By changing to self-governance, a school district would be able to cut unnecessary expenses through the elimination of special education-based lawsuits with the ever increasing costs arising from such litigation.  As parents have become more knowledgeable about what constitutes special education programs and services, they have increased their demands to have their children receive not only more intensive services as well as increasing their children’s classification but also more placements in private schools which have resulted in more parents suing school districts for these additional benefits.  New Jersey’s legal system, however, operates according to a fee shifting principle in which a school district losing in an administrative court not only must pay all of the judgment costs but also all of the plaintiff’s legal costs including those for their attorneys and expert witnesses regardless of the length of the trial. 

 

Litigation for special education proceedings often takes longer than civil law suits which increase legal fees and court costs.  In addition, there is the cost resulting from the amount of time required of teachers, child study teams and administrators to appear in court rather than in school.  While school districts do settle a number of cases rather than run the risk of potentially more expensive outcomes, these settlements fuel the cost of providing special education.  Holding New Jersey school districts harmless from such law suits would be another way in which to enable school districts to allocate more of their scarce resources to student instruction.

 

The ever increasing cost of unfunded and under funded mandates is not only forcing school districts to cut regular education programs and, therefore, leveling down student achievement but also increasing property taxes.  But New Jersey’s public school districts can no longer afford to pay for these unfunded and under funded mandates because most school districts are forced to spend disproportionately more to meet the requirements of these mandates than these districts receive in total state and federal financial aid.  If local school districts opted for self-governance, therefore, they would eliminate the excessive financial and administrative burdens imposed by the county, state and federal governments. 

 

Opting for self-governance would increase the financial resources available for the classroom because it would be much more cost effective for local school districts to provide educational programs and services without the administrative burden of state requirements.  The funds that are currently used for regulatory compliance with state mandates could be redirected to improving student learning and achievement, which after all is the real mission of our schools.  Changing our state’s educational system in this way would not only improve the quality of education but also increase property taxpayers’ return on investment.  But Trenton continues to blame school districts for property tax increases rather than take responsibility for their role in keeping property taxes high.  Instead of fully funding their mandates to reduce the property tax burden which drives up the cost of public education, Trenton focuses largely on constricting school district funding, budgets, operations and the independence of local school districts.   

 

The state’s flawed approach is demonstrated in the new funding formula as contained in the New Jersey School Funding Reform Act (SFRA) of 2008 as well as its predecessor the Comprehensive Education Improvement and Financing Act of 1996 (CEIFA,) which caused higher property taxes and cuts in regular education.  Dr.

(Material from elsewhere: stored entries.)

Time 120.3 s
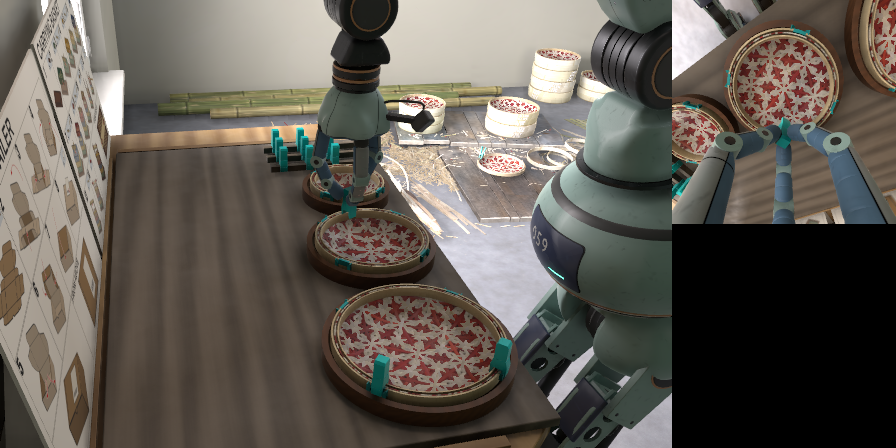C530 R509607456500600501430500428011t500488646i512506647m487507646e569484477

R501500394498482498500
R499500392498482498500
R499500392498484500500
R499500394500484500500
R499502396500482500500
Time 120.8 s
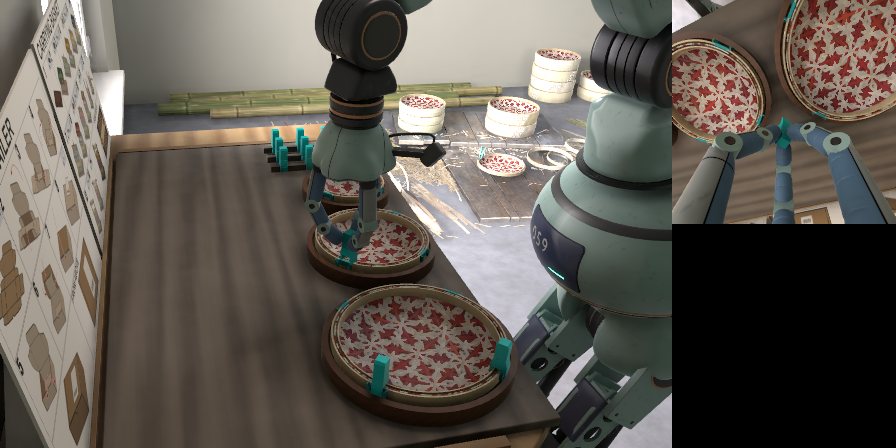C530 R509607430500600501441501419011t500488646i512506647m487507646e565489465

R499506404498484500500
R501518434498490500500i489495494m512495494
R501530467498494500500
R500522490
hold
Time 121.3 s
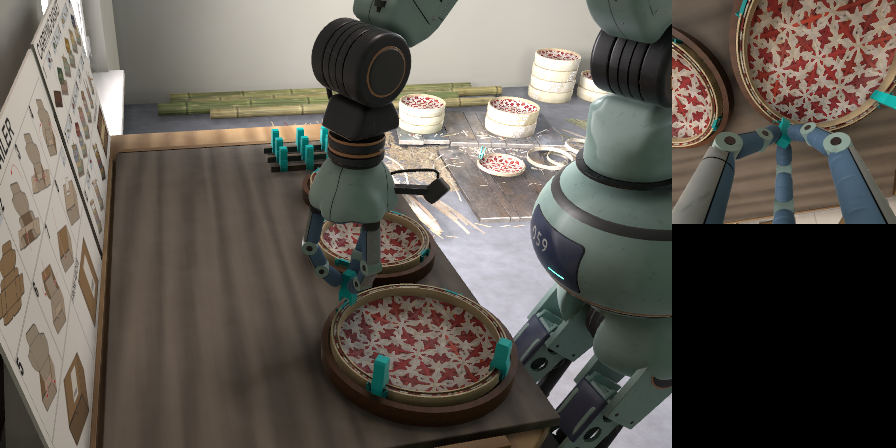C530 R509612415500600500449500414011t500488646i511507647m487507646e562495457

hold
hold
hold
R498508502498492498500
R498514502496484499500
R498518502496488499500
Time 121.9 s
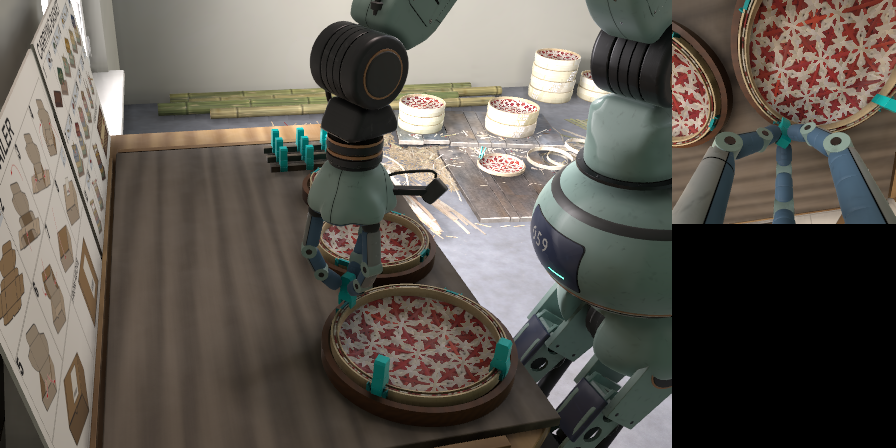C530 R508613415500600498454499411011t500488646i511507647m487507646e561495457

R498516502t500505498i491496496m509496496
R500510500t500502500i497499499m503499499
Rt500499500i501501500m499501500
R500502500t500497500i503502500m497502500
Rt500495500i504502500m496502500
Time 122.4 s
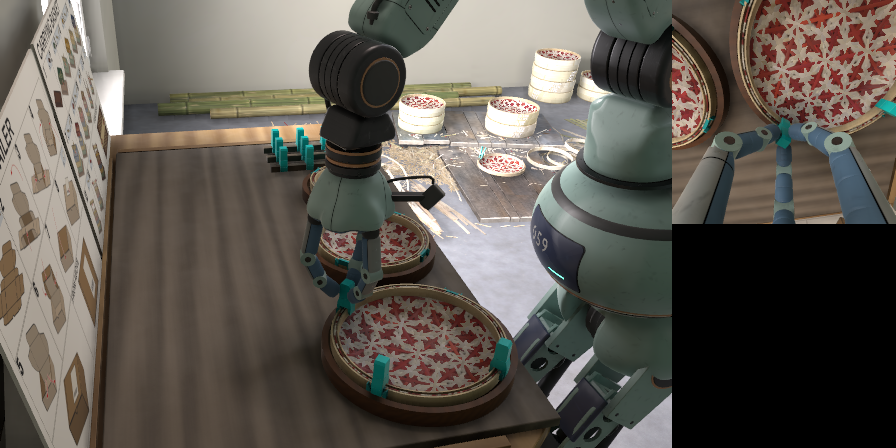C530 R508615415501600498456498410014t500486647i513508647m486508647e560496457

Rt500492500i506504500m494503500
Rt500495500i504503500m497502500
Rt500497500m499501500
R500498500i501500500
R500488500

Reock, Rutgers University Professor Emeritus, studied the financial impact on school districts of the state’s failure not only to not fully enact CEIFA but also to freeze most CEIFA funding beginning with the 2002-03 school year and reached a profound conclusion (Reock, 2007.) 

 

Based on his study (Sciarra, 2008), Dr. Reock found that “the state aid freeze caused massive under-funding of many school districts throughout the state, especially poor non-Abbott districts, and contributed to the property tax problem in the state.”  Instead of fully funding the CEIFA school funding formula as required by law, the state froze financial aid to schools at their 2001-02 school year levels regardless of any increases in enrollment, rising costs as well as state and federal unfunded mandates.  The shortfall was hardest on those districts that were most dependent upon state aid.  During the 2005-06 school year the statewide shortfall amounted to $846 million which translated into per pupil shortfalls of $1,627 in non-Abbott DFG A and B districts, $758 in DFG C through H districts, $386 DFG I and J districts, and $188 in Abbott districts. 

 

The impact of the CEIFA funding shortfall was minimized on the Abbott districts largely due to their “parity-plus” court mandated protection.  State law forbids the budget of an Abbott district from falling below its level of the prior school year (Hu, 2006.)  Furthermore, under state law, if an Abbott district increases local property taxes without a state directive to do so, it will lose a similar amount of state aid. 

 

The CEIFA funding shortfall also caused serious imbalances between local school districts.  During the 2005-06 school year Abbott districts received approximately 58% of all state financial aid while educating only 23% of New Jersey’s K to 12 student enrollment.  This meant non-Abbott districts were educating 77% of New Jersey’s students with only 42% of state aid.  This imbalance has continued to widen under SFRA with Abbott aid increasing to approximately 60% of all state aid or $4.64 billion.  State aid reductions and the ever increasing unfunded state mandates force non-Abbott districts to balance their budgets by raising property taxes, increasing class sizes as well as cutting regular education programs and services.   

 

As part of his statement of New Jersey Supreme Court certification in support of the Plaintiffs’ opposition to the School Funding Reform Act (SFRA) of 2008, Dr. Reock concluded (Sciarra, 2008) that “the State’s failure to fund CEIFA for the past six years directly resulted in an enormous shortfall of funding in districts across New Jersey.”  He went further to state, “By 2007-08, the sixth year of the CEIFA “freeze,” the total under-funding of state aid had reached $1.326 billion annually, despite the introduction of several new, smaller aid programs.”  The result was a state-driven increase in local property taxes within non-Abbott districts to make up for the shortfall. 

 

Creating state-wide self-governing public school districts free of state control is the solution that will lead to a top quality, cost-effective educational system while Trenton continues to force local school districts to pay for its under-funded and unfunded mandates that unnecessarily increase the cost of providing education and drive up property taxes.  By forcing school districts to divert necessary resources to paying for the escalating costs of the State of New Jersey’s mandates rather than investing these scarce resources in the classroom where they are needed most, the State of New Jersey harms the quality of education.  Local school districts, therefore, would be able to operate more cost-effectively with lower property taxes and earn a higher rate of return on their educational investment if they became self-governing by opting out of the state system. 

 

 _______________________________

References

Hu, W., (2008) In New Jersey, System to help Poorest Schools Faces Criticism, New York Times, October 30, 2006. 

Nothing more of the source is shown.